Research

Spatial Statistics

A central application of spatial statistics is using geographically sparsely sampled data to create spatially continuous maps for policy-making. For example, the figure shows how the PM10 data from a small number of monitoring stations in Europe (left) are used to predict the pollutant’s distribution across the region (middle) as well as the probability of it exceeding the regulatory threshold (right). Learn more about spatial statistics here.

Bayesian Computation

Markov chain Monte Carlo (MCMC) has been an essential tool for Bayesian statistics, empowering posterior inference for otherwise intractable probabilistic models. While alternatives have emerged, MCMC remains one of the most reliable and broadly applicable approaches to characterize complex posterior distributions common in modern biomedical/public health applications. We push computational limits of Bayesian inference in the era of Big Data through fundamental innovations in MCMC and other computational algorithms.

(Figure: the novel “zigzag” variant of Hamiltonian Monte Carlo enables statistical phylogenetics software BEAST to infer correlation among relations between gene mutations and biological traits of viruses.)
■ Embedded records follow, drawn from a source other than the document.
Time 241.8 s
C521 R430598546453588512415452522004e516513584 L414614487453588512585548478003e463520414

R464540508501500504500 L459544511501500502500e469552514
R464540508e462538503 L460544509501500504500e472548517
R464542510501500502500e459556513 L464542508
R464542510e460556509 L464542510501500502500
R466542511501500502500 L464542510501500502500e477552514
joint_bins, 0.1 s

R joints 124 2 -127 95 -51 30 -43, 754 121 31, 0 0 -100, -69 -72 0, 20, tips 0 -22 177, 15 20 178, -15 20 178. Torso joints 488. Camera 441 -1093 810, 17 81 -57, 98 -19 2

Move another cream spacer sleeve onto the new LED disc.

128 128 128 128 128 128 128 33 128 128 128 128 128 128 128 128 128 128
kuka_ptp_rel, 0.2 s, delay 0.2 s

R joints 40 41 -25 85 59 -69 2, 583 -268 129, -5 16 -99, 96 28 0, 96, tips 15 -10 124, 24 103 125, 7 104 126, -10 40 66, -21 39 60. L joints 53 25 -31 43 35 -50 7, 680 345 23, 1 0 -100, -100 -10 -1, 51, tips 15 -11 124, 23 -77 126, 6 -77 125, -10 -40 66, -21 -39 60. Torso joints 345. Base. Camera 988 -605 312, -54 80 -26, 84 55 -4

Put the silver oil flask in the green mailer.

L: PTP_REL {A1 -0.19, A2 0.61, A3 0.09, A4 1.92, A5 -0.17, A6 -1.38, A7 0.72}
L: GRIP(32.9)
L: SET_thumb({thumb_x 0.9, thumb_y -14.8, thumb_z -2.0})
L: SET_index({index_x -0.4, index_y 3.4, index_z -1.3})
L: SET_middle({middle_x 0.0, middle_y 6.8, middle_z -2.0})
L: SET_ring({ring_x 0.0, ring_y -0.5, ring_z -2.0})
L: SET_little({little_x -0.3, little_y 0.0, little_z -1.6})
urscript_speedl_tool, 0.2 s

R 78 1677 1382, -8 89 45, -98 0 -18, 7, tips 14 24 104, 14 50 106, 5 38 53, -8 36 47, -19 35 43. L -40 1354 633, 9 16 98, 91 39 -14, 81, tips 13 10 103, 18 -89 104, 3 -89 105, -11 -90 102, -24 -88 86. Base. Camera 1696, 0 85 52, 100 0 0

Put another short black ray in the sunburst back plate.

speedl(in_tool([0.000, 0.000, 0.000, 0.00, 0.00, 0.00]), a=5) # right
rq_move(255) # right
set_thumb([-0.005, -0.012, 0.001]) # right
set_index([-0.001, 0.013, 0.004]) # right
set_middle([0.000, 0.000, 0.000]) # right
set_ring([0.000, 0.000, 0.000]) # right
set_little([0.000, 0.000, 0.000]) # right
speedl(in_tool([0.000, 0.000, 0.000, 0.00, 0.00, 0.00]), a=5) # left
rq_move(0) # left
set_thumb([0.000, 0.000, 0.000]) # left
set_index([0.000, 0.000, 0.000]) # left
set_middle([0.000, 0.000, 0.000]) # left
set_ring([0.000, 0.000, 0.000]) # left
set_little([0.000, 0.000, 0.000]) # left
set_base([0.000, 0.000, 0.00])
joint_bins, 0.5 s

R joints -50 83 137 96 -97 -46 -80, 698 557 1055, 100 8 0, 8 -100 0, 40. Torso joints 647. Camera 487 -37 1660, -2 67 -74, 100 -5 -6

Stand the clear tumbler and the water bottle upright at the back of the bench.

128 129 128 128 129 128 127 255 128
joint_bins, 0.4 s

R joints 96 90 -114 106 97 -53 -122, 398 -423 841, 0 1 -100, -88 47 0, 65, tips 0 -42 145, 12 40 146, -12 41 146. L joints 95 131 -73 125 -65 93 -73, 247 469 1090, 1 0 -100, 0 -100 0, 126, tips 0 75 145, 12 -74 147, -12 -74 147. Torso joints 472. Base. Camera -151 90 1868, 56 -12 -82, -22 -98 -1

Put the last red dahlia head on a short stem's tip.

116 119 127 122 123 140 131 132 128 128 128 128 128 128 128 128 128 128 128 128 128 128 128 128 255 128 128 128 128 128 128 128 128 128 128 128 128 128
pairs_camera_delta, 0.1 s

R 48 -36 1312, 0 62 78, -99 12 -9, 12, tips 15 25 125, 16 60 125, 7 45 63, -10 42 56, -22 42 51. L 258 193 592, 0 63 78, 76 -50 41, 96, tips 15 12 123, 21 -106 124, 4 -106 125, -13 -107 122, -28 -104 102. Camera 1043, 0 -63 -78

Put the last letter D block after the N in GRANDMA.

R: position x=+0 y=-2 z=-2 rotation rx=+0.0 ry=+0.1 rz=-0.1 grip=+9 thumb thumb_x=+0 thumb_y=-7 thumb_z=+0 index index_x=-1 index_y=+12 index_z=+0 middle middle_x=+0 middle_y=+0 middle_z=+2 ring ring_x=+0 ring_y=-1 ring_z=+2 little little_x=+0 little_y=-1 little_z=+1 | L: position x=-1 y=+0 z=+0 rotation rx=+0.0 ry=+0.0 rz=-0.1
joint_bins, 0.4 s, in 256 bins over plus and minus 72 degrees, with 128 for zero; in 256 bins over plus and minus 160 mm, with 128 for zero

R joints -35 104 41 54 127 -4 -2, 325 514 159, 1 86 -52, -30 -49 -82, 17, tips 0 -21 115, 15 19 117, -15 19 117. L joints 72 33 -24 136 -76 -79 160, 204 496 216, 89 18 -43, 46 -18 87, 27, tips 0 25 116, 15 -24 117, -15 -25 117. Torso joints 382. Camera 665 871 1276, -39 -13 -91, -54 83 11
Precision Medicine/Health Data Analytics

For a specific disease and clinical question of interest, a single data source rarely provide a sufficient number of patients, longitudinal coverage, and breadth of information. Generating actionable clinical insights on how to treat individual patients necessitates integrating patient experiences across multiple data sources. Bayesian inference provides a natural framework to account for the hierarchical structure of such data as well as to incorporate our scientific understanding of the underlying clinical and biological processes. We build Bayesian machinery and software to support enterprises such as the Johns Hopkins’s inHealth Precision Medicine initiative and the Observational Health Data Science and Informatics collaborative.

(Figure: the Active Surveillance program aims to minimize the harm and waste from unwarranted surgical removal of a low-risk prostate cancer by leveraging surrogate measurements to quantify the cancer state. Hopkins’s participation in the GAP3 global database provides an opportunity to further improve individual-level prediction through Bayesian hierarchical modeling.)